When photoplotting was done by vector machines which directly exposed a piece of film through a shutter and aperture, the concept of multiple internal layers had little use, since once film was exposed the process could not be reversed. However the development of raster based photoplotters which used computer memory to compose a bitmap image prior to exposing the film enabled a user to combine multiple layers and to easily remove data using one layer that had be laid down by a previous layer.

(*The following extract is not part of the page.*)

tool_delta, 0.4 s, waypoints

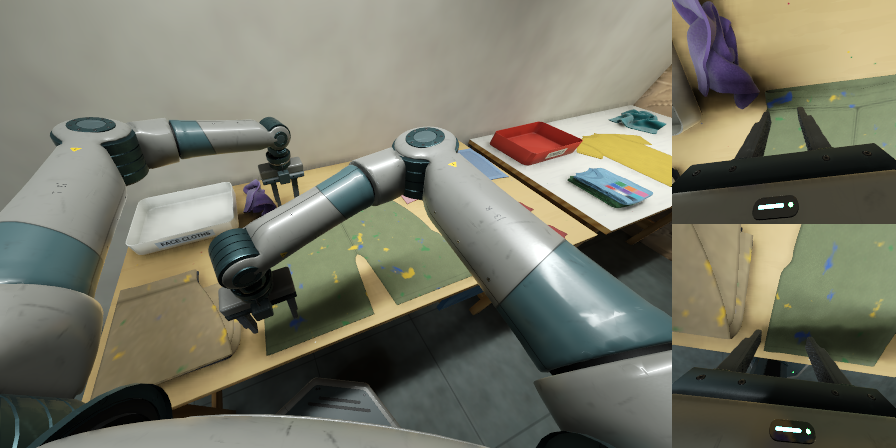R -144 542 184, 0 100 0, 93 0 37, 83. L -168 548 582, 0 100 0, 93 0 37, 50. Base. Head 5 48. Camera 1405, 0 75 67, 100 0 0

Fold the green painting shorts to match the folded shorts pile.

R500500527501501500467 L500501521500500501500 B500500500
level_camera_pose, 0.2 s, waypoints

With RS274, the photoplotter operator had to key in the various input layers (individual RS274 files) and set the "polarity" of the layer manually - see a typical instruction list provided to an operator below:

Plotting Instructions for Board XYZ

Film1: top
targets.gbr                 pos
comp.gbr                    pos
padmaster.gbr               pos

Film2: bottom
targets.gbr                 pos
sold.gbr                    pos
padmaster.gbr               pos

Film3: vcc
vcc1.gbr                    neg
clearance.gbr               neg
traces.gbr                  pos

RS274X includes two special commands, %LPD*% (Layer Polarity Dark) and %LPC*% (Layer Polarity Clear) that apply to internal layers within an RS274X file. With a few judicious LPD/LPC commands combined with the IP (image polarity) command one can build up complex ground planes quickly and easily. In the example below we will show how the LPD/LPC can be used to put a circuit trace easily on a power plane.

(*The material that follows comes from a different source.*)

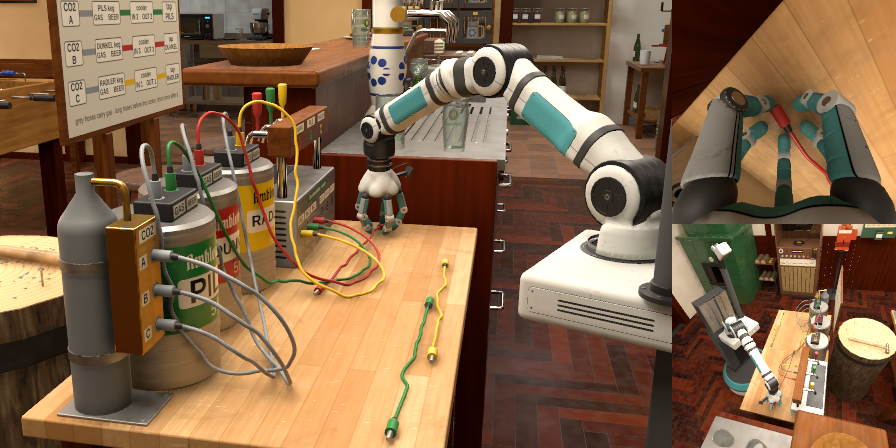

The main difficulty with putting a circuit trace on a power plane is clearing away the metal around the circuit trace and it's associated pads. With standard Gerber the layout software often had to fill in with small strokes the entire powerplane metal area except where the clearance would be. This results in a very large and unwieldy Gerber file.

When creating such a Gerber file in 274X we can use the LPC (clear layer) to draw the trace.

G04 Image Parameters ***
%IPNEG*%            this will reverse polarity of the entire film, eliminating the need to 
                    stroke fill the metal area of the powerplane.

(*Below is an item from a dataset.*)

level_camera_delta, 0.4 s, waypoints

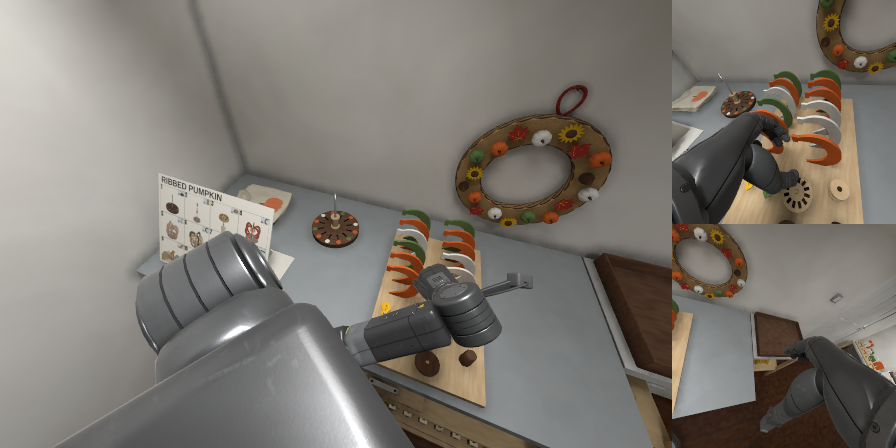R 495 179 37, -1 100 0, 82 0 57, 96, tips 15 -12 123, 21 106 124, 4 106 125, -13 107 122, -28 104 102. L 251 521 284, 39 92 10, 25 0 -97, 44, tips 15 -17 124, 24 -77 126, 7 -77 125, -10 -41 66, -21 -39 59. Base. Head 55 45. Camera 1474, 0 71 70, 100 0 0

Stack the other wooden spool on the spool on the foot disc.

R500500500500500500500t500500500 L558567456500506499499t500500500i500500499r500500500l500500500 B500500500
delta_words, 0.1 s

%ADD10C...*%        here we define some round apertures and a thermal  
%LNINTERNAL_VCC*%   this is our basic vcc powerplane layer consisting of clearance pads, thermal reliefs,
                    the outer trace that defines the board edge, and the clearance for the inner trace.

%LPD*%              indicates digitized data is dark. However when the entire film is reversed the 
                    digitized data will be clear.

%LNTRACE_VCC*%      this is a new internal layer which will be used to define the circuit trace and two pads

%LPC*%              note that the data here is clear or reversed out. When the entire film is negated 
                    the digitized data will be black on the film.
M02*                end of the job

The series of images below show how a ground plane can be easily drawn, a trace within the ground plane is placed and substracted, and the entire image is then reversed.

Figure 1: This is what the data on the layer Internal_VCC would look like if a) it were not reversed out and b) we did not yet deal with the next layer. Note the large pads at A,B and the fat clearance trace.

Figure 2: Here is what the data for the layer TRACE_VCC would look like a) before the image is reversed b) before the LPC directive is implemented. Because of LPC, this data will be "subtracted" from the data laid down by the first layer.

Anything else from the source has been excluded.